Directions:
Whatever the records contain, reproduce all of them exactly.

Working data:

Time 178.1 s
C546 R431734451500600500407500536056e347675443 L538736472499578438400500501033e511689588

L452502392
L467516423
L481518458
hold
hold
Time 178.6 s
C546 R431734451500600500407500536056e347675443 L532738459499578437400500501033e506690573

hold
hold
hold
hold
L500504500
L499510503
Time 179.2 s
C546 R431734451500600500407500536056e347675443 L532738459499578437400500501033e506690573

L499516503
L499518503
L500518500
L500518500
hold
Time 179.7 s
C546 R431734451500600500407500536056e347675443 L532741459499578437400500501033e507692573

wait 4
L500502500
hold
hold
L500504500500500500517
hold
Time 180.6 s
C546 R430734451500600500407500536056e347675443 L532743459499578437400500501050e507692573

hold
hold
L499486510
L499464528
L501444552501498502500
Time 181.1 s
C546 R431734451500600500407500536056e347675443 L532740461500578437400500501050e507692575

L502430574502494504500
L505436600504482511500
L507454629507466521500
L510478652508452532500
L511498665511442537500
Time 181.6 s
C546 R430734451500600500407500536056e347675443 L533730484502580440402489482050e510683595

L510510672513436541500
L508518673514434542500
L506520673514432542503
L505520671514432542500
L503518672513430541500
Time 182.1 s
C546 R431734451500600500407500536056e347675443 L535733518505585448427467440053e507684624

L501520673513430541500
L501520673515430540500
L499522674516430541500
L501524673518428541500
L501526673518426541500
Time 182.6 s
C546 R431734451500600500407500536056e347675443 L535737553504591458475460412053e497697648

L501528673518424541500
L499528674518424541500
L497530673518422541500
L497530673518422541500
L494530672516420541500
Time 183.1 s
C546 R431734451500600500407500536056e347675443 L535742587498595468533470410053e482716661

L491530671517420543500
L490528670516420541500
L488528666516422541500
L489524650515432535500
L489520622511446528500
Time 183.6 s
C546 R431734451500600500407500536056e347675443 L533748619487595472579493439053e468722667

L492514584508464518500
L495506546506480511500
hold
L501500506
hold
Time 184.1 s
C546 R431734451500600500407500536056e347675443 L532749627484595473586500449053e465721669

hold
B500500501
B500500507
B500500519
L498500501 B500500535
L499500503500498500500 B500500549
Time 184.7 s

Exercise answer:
Time 178.1 s
C546 R431734451500600500407500536056e347675443 L538736472499578438400500501033e511689588

L452502392
L467516423
L481518458
hold
hold
Time 178.6 s
C546 R431734451500600500407500536056e347675443 L532738459499578437400500501033e506690573

hold
hold
hold
hold
L500504500
L499510503
Time 179.2 s
C546 R431734451500600500407500536056e347675443 L532738459499578437400500501033e506690573

L499516503
L499518503
L500518500
L500518500
hold
Time 179.7 s
C546 R431734451500600500407500536056e347675443 L532741459499578437400500501033e507692573

wait 4
L500502500
hold
hold
L500504500500500500517
hold
Time 180.6 s
C546 R430734451500600500407500536056e347675443 L532743459499578437400500501050e507692573

hold
hold
L499486510
L499464528
L501444552501498502500
Time 181.1 s
C546 R431734451500600500407500536056e347675443 L532740461500578437400500501050e507692575

L502430574502494504500
L505436600504482511500
L507454629507466521500
L510478652508452532500
L511498665511442537500
Time 181.6 s
C546 R430734451500600500407500536056e347675443 L533730484502580440402489482050e510683595

L510510672513436541500
L508518673514434542500
L506520673514432542503
L505520671514432542500
L503518672513430541500
Time 182.1 s
C546 R431734451500600500407500536056e347675443 L535733518505585448427467440053e507684624

L501520673513430541500
L501520673515430540500
L499522674516430541500
L501524673518428541500
L501526673518426541500
Time 182.6 s
C546 R431734451500600500407500536056e347675443 L535737553504591458475460412053e497697648

L501528673518424541500
L499528674518424541500
L497530673518422541500
L497530673518422541500
L494530672516420541500
Time 183.1 s
C546 R431734451500600500407500536056e347675443 L535742587498595468533470410053e482716661

L491530671517420543500
L490528670516420541500
L488528666516422541500
L489524650515432535500
L489520622511446528500
Time 183.6 s
C546 R431734451500600500407500536056e347675443 L533748619487595472579493439053e468722667

L492514584508464518500
L495506546506480511500
hold
L501500506
hold
Time 184.1 s
C546 R431734451500600500407500536056e347675443 L532749627484595473586500449053e465721669

hold
B500500501
B500500507
B500500519
L498500501 B500500535
L499500503500498500500 B500500549
Time 184.7 s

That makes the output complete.